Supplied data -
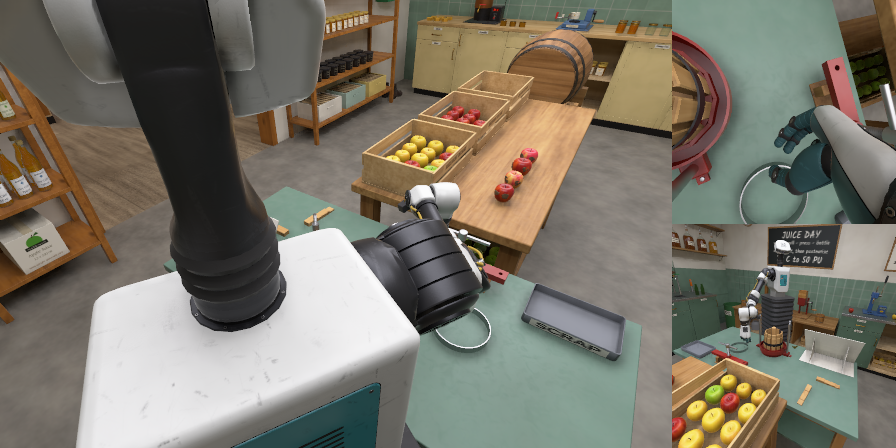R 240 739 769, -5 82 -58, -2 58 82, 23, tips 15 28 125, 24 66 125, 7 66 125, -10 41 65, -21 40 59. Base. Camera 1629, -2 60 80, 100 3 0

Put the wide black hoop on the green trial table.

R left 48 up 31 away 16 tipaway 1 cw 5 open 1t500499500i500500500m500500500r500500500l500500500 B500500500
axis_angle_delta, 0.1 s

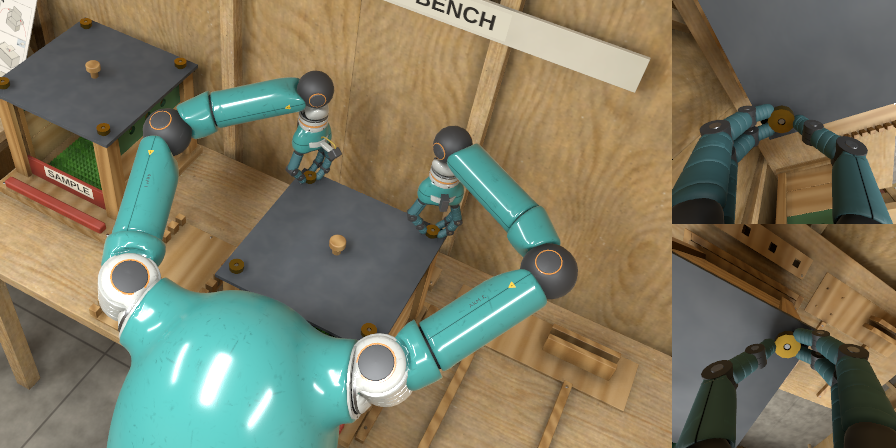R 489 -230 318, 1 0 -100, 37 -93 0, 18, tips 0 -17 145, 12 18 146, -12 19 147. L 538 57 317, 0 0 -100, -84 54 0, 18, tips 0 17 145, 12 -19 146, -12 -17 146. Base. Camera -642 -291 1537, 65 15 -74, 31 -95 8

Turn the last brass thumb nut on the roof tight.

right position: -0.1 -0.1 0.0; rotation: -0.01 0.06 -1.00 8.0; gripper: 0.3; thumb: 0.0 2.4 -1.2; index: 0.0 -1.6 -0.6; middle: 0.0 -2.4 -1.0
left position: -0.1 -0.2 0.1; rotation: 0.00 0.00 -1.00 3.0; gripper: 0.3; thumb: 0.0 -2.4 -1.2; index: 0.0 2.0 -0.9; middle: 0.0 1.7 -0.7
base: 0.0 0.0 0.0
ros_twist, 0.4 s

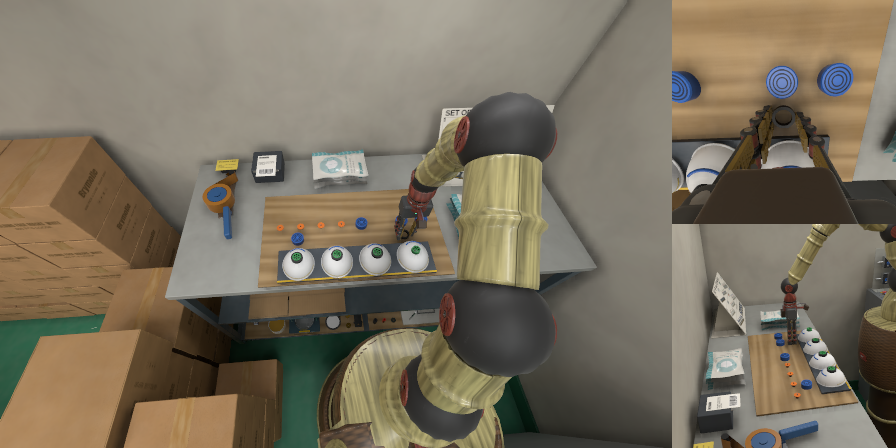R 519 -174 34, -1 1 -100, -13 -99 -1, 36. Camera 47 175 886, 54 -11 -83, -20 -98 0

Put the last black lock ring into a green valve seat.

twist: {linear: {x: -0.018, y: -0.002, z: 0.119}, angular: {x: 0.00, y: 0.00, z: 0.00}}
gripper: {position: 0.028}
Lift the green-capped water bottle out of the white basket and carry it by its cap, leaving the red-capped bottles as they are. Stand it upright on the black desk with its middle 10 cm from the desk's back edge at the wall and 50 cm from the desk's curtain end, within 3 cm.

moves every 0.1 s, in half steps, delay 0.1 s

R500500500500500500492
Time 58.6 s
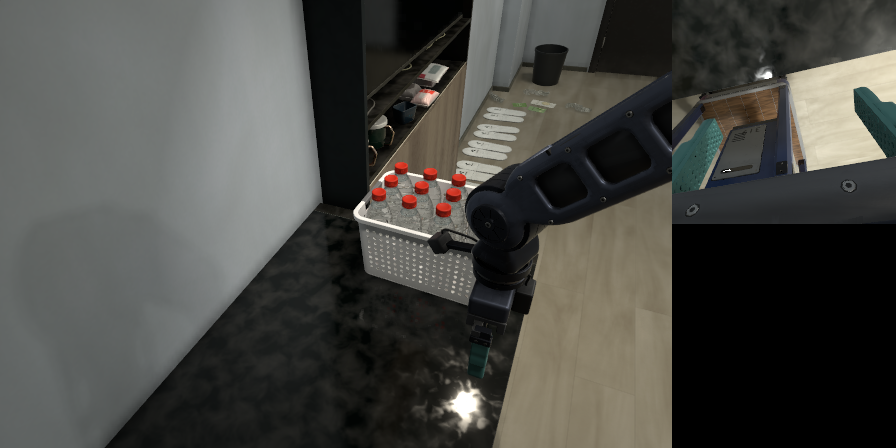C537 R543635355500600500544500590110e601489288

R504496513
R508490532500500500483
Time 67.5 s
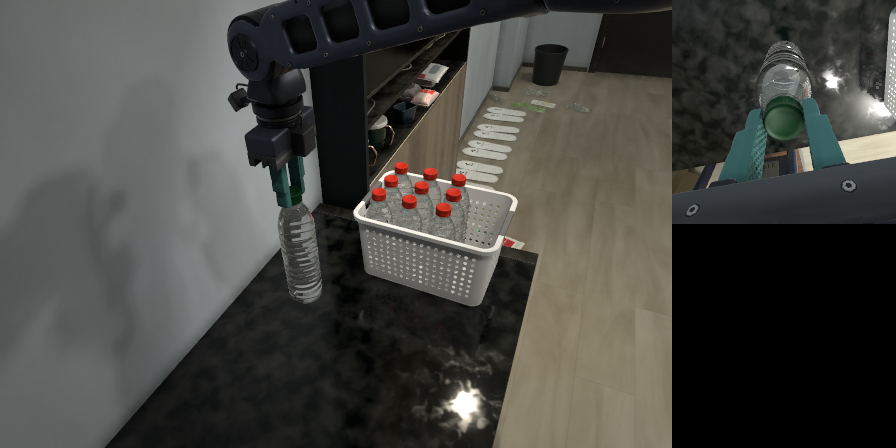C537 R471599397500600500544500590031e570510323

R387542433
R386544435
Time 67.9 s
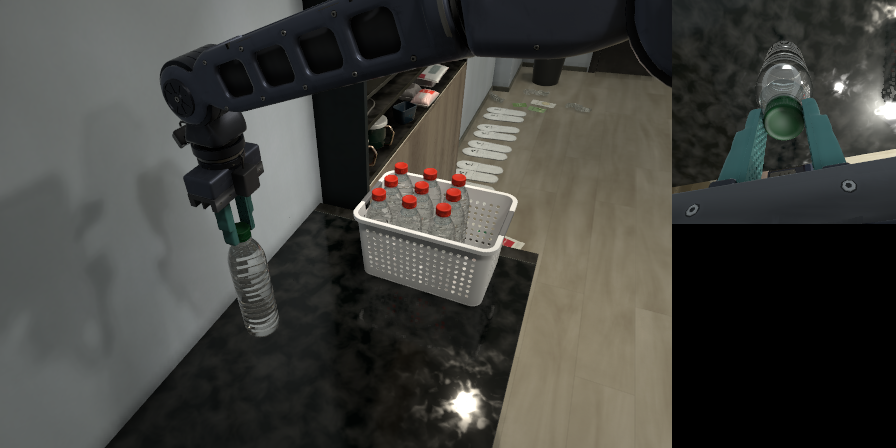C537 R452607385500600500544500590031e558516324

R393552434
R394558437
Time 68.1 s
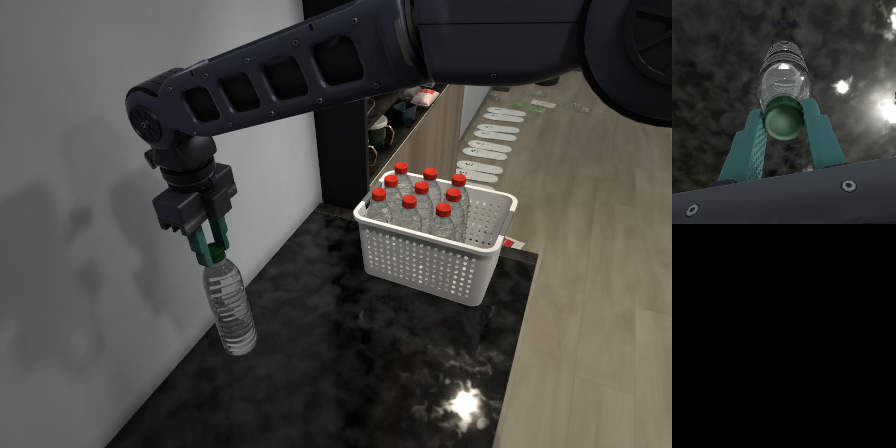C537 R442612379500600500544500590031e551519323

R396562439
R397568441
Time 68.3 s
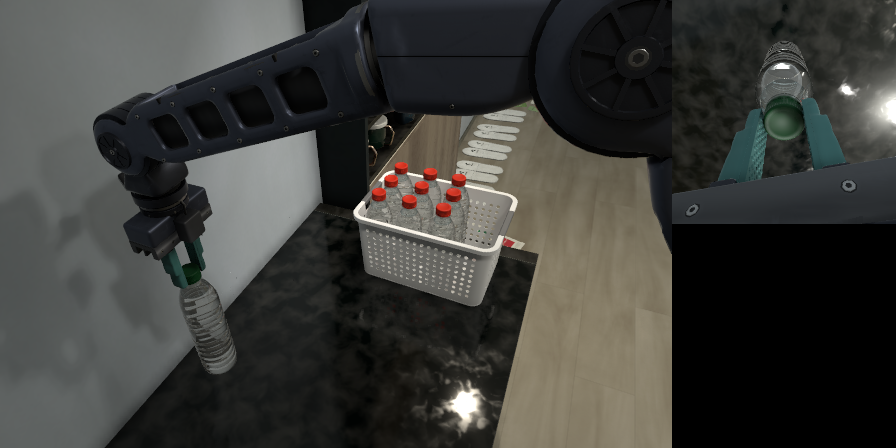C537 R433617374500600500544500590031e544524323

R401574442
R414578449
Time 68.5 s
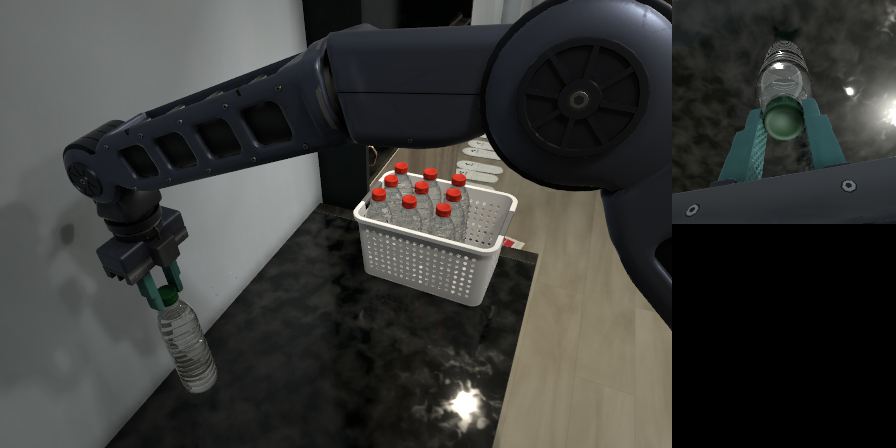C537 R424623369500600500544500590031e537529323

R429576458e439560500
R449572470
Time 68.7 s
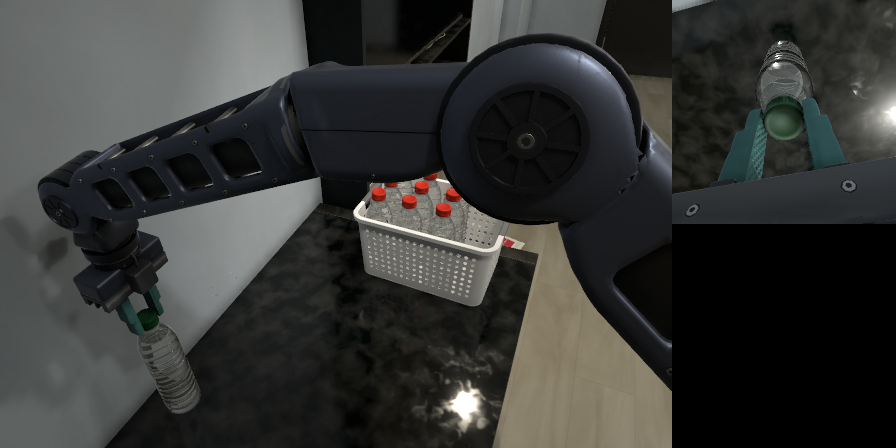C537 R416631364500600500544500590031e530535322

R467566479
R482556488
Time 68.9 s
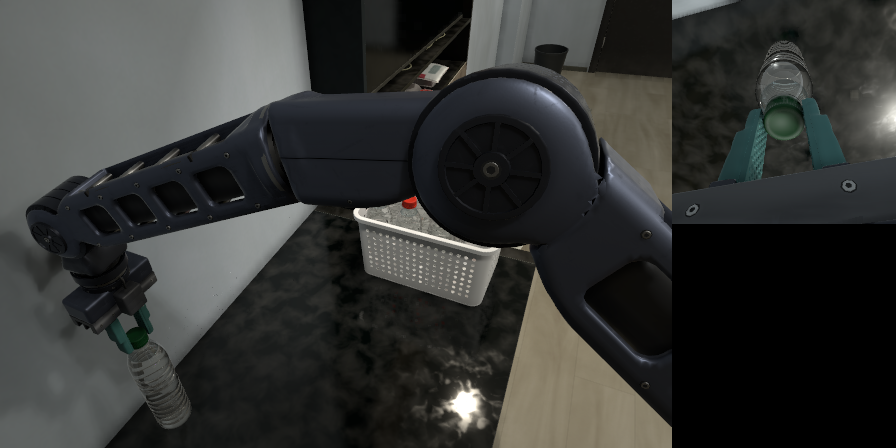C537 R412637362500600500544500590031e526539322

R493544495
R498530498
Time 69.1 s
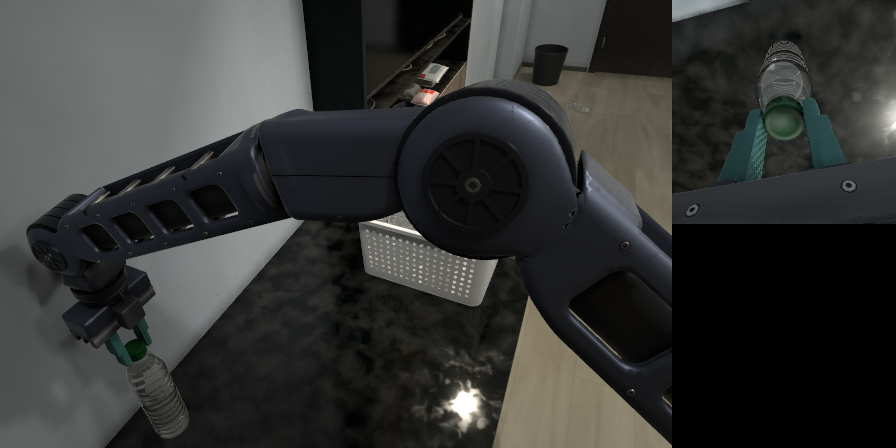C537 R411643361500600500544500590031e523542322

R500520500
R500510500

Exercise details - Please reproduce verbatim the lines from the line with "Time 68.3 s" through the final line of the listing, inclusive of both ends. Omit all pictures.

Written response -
Time 68.3 s
C537 R433617374500600500544500590031e544524323

R401574442
R414578449
Time 68.5 s
C537 R424623369500600500544500590031e537529323

R429576458e439560500
R449572470
Time 68.7 s
C537 R416631364500600500544500590031e530535322

R467566479
R482556488
Time 68.9 s
C537 R412637362500600500544500590031e526539322

R493544495
R498530498
Time 69.1 s
C537 R411643361500600500544500590031e523542322

R500520500
R500510500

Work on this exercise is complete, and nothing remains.